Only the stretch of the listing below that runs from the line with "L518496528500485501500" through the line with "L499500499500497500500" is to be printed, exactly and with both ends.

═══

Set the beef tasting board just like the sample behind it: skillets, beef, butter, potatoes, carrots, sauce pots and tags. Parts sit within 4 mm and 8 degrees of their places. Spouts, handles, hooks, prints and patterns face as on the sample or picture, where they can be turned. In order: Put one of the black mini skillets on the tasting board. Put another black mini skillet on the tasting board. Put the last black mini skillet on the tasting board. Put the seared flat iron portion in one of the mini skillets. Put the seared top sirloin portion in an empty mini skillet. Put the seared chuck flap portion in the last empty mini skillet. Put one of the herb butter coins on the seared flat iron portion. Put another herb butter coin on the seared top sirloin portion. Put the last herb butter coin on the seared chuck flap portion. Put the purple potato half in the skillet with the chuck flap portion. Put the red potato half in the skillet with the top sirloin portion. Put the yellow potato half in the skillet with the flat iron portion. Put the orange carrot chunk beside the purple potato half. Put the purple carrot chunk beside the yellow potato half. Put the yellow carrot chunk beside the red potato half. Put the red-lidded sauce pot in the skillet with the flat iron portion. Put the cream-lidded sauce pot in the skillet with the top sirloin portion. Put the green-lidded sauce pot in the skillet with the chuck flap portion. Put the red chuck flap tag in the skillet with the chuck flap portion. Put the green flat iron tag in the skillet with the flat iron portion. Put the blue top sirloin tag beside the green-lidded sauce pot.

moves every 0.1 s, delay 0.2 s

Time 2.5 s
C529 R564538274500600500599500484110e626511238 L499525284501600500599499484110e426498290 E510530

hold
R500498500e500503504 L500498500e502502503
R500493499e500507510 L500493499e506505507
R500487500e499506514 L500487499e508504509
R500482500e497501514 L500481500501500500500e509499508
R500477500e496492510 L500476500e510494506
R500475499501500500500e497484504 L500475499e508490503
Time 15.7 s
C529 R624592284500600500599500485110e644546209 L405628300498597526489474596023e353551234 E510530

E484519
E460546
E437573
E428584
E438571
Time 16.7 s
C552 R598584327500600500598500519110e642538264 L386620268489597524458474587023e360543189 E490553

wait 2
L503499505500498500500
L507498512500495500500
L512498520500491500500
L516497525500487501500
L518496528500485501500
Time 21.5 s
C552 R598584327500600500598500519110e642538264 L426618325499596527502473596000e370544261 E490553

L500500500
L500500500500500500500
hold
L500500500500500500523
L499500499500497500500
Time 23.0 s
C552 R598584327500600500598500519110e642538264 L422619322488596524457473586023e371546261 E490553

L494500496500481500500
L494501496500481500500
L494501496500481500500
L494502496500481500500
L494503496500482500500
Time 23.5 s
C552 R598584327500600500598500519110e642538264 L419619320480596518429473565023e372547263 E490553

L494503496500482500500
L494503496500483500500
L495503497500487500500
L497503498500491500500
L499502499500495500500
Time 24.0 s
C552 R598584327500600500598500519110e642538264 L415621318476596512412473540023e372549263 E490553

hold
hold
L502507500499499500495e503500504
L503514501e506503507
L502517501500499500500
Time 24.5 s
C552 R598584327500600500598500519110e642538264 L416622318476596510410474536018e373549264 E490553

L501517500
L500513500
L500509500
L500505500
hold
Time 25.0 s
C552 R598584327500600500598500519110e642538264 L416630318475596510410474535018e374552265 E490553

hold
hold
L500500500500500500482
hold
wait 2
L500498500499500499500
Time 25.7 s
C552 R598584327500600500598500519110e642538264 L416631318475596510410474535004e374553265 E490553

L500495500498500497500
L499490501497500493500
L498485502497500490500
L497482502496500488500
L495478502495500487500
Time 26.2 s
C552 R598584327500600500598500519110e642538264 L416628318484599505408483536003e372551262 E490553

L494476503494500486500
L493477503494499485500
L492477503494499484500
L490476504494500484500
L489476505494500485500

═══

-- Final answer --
L518496528500485501500
Time 21.5 s
C552 R598584327500600500598500519110e642538264 L426618325499596527502473596000e370544261 E490553

L500500500
L500500500500500500500
hold
L500500500500500500523
L499500499500497500500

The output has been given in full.